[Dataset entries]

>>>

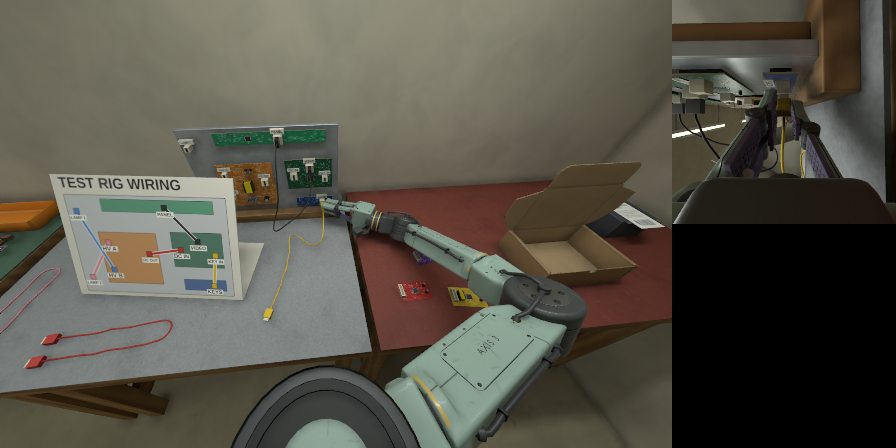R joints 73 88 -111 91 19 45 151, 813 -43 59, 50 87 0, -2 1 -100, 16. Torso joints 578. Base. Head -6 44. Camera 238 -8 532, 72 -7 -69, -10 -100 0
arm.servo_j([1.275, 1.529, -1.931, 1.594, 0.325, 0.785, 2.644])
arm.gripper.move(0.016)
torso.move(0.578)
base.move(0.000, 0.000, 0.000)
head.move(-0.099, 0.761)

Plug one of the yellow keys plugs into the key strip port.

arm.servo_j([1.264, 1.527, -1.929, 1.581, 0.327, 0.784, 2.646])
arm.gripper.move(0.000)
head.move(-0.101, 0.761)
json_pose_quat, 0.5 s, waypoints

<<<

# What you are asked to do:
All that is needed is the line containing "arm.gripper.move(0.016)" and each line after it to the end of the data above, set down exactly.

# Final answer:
arm.gripper.move(0.016)
torso.move(0.578)
base.move(0.000, 0.000, 0.000)
head.move(-0.099, 0.761)

Plug one of the yellow keys plugs into the key strip port.

arm.servo_j([1.264, 1.527, -1.929, 1.581, 0.327, 0.784, 2.646])
arm.gripper.move(0.000)
head.move(-0.101, 0.761)
json_pose_quat, 0.5 s, waypoints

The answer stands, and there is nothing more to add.